テーブルまで運んでくれたから椅子に座る。
石窯ピザだ!嬉しいなぁ。
「「いただきます!」」
うん、はふっ…もぐもぐ、あふいっ…うんうん、はひふっ…美味しい…。空きっ腹に染みるな!
「ぐはっ…空きっ腹って…」
いつもより気持ちたくさん食べた。うん、美味しいねー。
少し休憩して出発。
ちゃんと歩いてるよ!身体が鈍るから。どうせ風魔法で体は浮かせてるしね。
私は歩きながら手を見る。
(聖なる魔法を使うために魔力を聖魔力に変換したことで、体力を使った)
聖魔法は使えないのに、無理に使ったってことかな?
(聖魔法を使うには聖力(聖魔力)が必要。聖女以外には発現しない)
でも使えた?
(⭐︎6スキルがあれば魔力を聖魔力に変換できる)
要はチートなんだね。ってことはレイキも使えると。
あのレイスたちは突然現れたの?
(異世界から召喚することで、負の力が増す。この世界はバランスを保とうとする。この反動で、負の力であるレイスやゾンビ、魔獣が増えている)

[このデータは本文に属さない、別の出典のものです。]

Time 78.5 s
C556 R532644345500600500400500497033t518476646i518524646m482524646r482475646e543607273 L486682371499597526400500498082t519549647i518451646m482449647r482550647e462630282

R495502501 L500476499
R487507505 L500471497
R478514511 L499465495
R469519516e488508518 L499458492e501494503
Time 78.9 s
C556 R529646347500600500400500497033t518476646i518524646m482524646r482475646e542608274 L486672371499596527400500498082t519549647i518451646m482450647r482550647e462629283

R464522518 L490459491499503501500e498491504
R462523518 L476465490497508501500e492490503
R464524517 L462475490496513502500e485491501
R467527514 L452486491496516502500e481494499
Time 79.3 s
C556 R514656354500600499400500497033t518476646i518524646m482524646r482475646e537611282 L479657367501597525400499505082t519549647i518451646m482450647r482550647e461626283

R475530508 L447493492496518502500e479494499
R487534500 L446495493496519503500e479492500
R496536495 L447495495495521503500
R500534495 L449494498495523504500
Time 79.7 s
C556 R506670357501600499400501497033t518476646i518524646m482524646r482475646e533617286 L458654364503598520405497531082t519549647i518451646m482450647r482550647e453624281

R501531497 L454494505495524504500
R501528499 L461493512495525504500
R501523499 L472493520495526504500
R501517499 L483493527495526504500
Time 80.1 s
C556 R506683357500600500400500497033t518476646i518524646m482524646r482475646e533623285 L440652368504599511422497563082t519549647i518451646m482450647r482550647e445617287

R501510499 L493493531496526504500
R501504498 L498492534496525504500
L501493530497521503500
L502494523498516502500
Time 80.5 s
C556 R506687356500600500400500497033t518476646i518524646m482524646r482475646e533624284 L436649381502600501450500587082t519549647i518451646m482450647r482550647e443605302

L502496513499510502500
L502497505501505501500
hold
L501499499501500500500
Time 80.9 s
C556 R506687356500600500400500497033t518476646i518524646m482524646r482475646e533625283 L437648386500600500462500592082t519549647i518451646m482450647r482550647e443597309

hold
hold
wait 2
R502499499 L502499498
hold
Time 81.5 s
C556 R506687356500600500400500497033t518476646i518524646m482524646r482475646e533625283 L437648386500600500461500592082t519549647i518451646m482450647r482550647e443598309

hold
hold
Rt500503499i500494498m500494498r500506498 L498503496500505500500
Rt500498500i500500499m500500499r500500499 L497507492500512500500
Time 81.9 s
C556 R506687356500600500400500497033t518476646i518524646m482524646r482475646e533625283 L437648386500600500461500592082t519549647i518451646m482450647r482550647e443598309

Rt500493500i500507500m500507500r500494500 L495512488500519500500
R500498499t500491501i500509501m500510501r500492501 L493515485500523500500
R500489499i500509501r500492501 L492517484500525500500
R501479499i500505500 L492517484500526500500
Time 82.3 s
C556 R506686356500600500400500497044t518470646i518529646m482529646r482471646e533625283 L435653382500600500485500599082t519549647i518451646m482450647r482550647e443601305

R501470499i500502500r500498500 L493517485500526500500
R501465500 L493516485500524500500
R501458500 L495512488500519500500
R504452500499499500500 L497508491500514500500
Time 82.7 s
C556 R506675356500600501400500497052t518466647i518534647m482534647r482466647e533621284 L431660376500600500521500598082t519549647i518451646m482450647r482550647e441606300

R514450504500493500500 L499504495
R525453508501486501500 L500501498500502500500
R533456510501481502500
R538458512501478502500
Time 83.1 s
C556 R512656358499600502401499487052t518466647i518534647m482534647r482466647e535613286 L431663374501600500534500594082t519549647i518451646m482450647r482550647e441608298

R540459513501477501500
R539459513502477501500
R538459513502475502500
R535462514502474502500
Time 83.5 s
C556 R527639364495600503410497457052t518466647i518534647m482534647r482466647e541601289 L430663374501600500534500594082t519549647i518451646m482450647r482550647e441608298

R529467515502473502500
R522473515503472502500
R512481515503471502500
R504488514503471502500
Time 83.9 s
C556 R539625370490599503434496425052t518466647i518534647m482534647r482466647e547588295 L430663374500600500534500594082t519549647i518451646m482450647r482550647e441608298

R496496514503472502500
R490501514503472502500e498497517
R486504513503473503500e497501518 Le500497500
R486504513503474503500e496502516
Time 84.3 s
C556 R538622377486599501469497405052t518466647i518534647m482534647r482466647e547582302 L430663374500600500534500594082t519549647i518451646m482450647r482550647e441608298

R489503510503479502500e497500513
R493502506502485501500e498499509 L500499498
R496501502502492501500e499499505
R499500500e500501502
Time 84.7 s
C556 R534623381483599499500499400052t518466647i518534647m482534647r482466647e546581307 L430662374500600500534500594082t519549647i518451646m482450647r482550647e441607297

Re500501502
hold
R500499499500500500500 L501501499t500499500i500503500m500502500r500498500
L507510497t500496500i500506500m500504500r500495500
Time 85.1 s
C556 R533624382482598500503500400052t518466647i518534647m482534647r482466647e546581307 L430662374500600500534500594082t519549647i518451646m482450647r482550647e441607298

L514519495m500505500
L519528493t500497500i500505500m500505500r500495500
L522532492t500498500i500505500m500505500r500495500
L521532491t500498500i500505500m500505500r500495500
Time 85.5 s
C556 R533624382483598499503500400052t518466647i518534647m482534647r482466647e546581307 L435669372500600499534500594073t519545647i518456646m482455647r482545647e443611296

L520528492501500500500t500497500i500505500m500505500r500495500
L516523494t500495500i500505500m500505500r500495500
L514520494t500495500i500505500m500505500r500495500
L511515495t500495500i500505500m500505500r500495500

そんな…。私たちが召喚されたことで、バランスが崩れる。それを補うためにこの世界が負の力を増しているなんて。私たちのせいでは無いけど、間接的には関わってるんだ。
なんか切ないな…、それって。
世界のバランスを保つ為…。本来、私たちに課されたのはそのバランスを崩す負の力を抑えること。
でも、そもそも私たちを呼んで負の力が増すなら本末転倒な気がする。
だって呼んで増えて討伐するなら、元の負の力は結局変わらない。意味ないの?
なんだかなぁ、と思った。この国の王様たち、おバカさんかな?
召喚された私たちの周りに負の力をが多くなってたりするのかな?それだと嫌だな。平穏な暮らしが遠ざかるし。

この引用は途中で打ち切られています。